Senator Ron Wyden And Other Democrats Unite on “Hardrock Mining Act”
Martin Heinrich and Sen.
Michael Bennett, a Democrat from Colorado, and U.S. Rep. Ben Ray Lujan, a Democrat from New Mexico staged a press conference early Thursday to unveil the Hardrock Mining and Reclamation Act of 2015.
The proposed legislation – the Hardrock Mining and Reclamation Act of 2015 – will make mining companies pay royalties for extracting resources from public lands. Rep. Luján is a cosponsor of House Resolution 963, similar legislation that has been introduced in the House of Representatives.
Those royalties, and an abandoned mine reclamation fee from 0.6 percent to 2 percent on both new and existing mines, would be deposited into the cleanup fund. “Coal, oil and gas companies have paid royalties for many decades”.
Congressional Democrats are proposing new fees for mining on federal land to pay for cleaning up sites like Colorado’s inactive Gold King Mine, where 3 million gallons of wastewater spilled into rivers in three states.
In Lincoln County, a few residents living near a mining operation on patented land within the Lincoln National Forest are complaining about noise, vibration and other negative impacts from a lead ore mine north of Capitan.
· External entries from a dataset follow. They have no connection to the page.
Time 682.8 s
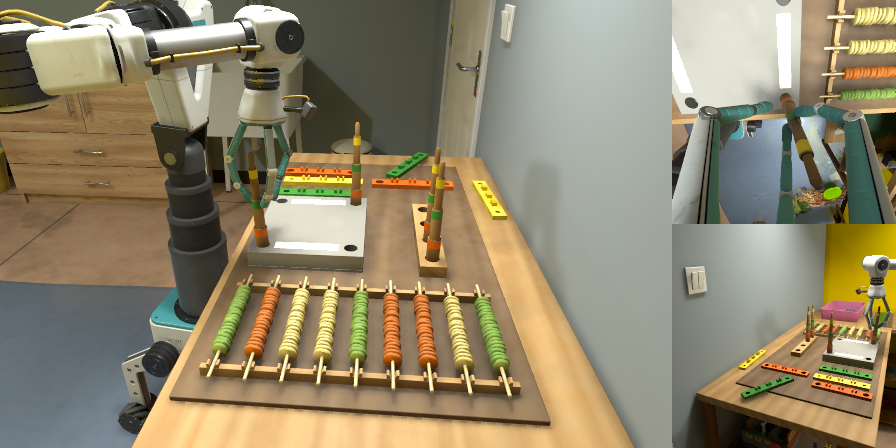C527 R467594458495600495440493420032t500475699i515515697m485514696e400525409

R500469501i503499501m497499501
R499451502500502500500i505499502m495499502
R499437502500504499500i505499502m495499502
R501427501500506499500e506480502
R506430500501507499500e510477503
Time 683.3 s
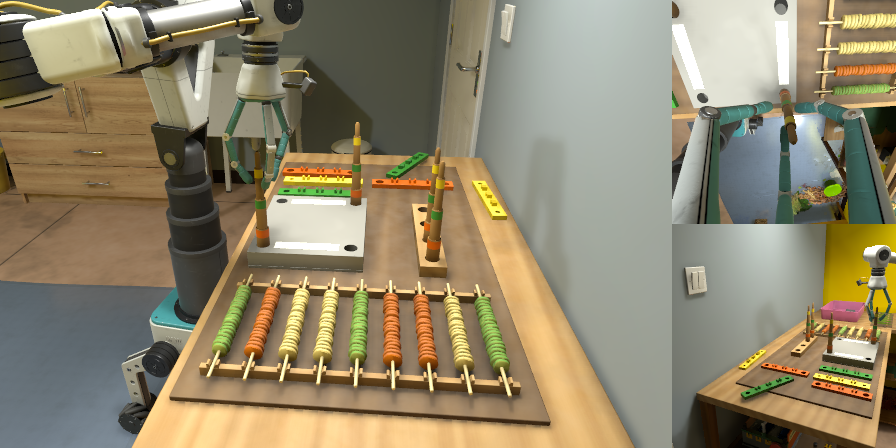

The funds collected from the royalties would be used to clean up abandoned mines and deter future spills. Sen.
Republicans proposed a Good Samaritan bill earlier this week in response to the Gold King spill, and Sen.
This legislation would require a 2 percent to 5 percent royalty rate for all new mining operations.
“The current mining laws date back to when the West was first being settled and we’re still giving away land to multimillion-dollar mining companies”, Udall said in a call with reporters Thursday. Gold and silver on public lands are a natural resource, just like oil and gas. “Mining has been intrinsically linked to our history, economy, development and culture, but it’s also left scars across Colorado and other states”. More than 200 mines in Colorado are leaking acid mine drainage that is polluting headwaters and affecting water quality for communities downstream.
“The Gold King mine is part of a larger problem – the accident should be a wakeup call to Congress about the dangers we face”, Udall said, adding that thousands of abandoned mines are “ticking time bombs” that could cause more hazardous waste spills.
This reform is a way to address that issue, he said. They said they could not estimate how much would come from royalties.
“Right now, huge multinational mining companies can extract gold, silver and other valuable hardrock minerals that belong to American taxpayers without paying a dime under a mining law passed when Ulysses S. Grant was President”, Markey said. And it would not be in anybody’s interest to tie good Samaritan legislation to mining law reforms.